Data integration SaaS Scale-up

Data Mapping

Addressing the users' most critical pain point in a highly technical domain.

My Role: Sr. Product Designer
Timeline: 4 months
Product: SaaS Data Platform for Adverity
Deliverables: User Research, Wireframes, Interactive Prototypes, High Fidelity Mockups

Overview

Adverity's data integration platform helps marketing teams connect, transform, and visualize data from hundreds of sources. Data mapping (the process of defining how raw fields from a source translate into a unified schema) is the most powerful yet most complex feature in the product. This project set out to make it accessible without sacrificing flexibility.

Problem

Users consistently ranked data mapping as their top frustration. The existing interface required knowledge of SQL-like syntax, offered no visual feedback on transformations, and provided cryptic error messages when mappings failed. As a result, most users relied on support tickets or internal data engineers to configure even basic mappings, creating a bottleneck that slowed down time-to-value for new clients.

Process

We started by analyzing over 200 support tickets and conducting 12 user interviews across different skill levels, from marketing analysts to data engineers. This surfaced a clear gap: power users needed expression-level control, while most users just needed to connect fields visually. We explored multiple interaction paradigms (drag-and-drop canvas, guided wizard, and hybrid approaches), testing each with real mapping scenarios before converging on a solution.

Solution

The redesigned mapping interface introduces a visual canvas where users connect source fields to destination fields through direct manipulation.
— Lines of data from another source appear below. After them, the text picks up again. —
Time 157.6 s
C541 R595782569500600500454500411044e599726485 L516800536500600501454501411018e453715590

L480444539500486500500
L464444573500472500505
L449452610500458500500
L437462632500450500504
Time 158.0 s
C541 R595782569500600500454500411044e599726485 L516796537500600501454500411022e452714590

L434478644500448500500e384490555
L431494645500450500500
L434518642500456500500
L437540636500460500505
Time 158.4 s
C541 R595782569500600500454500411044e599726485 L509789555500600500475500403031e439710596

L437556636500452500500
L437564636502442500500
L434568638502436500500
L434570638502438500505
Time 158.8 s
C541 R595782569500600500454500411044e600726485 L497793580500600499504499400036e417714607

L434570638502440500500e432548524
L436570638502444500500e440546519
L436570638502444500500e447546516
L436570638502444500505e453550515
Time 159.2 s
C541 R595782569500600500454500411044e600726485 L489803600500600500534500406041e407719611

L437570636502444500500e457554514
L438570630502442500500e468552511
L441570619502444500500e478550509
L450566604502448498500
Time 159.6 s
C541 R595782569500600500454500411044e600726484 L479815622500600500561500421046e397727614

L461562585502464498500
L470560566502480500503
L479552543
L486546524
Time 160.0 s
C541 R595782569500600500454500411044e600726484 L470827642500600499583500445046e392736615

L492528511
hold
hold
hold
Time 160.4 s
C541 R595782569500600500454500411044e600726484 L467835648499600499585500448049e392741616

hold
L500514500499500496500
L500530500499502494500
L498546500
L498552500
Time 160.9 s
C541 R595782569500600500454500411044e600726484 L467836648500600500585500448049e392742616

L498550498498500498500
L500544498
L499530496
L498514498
Smart suggestions auto-match fields by name and type, while a live data preview shows the transformation result in real time. For advanced users, an expression editor is always one click away, but it's no longer the default entry point. Inline validation catches errors before execution and explains issues in plain language.

Results

After launch, mapping-related support tickets dropped significantly and self-service mapping completion rates increased across all user segments. New clients reached their first successful data integration faster, and the feature became a key selling point in product demos. The visual canvas was later extended to other transformation features in the platform.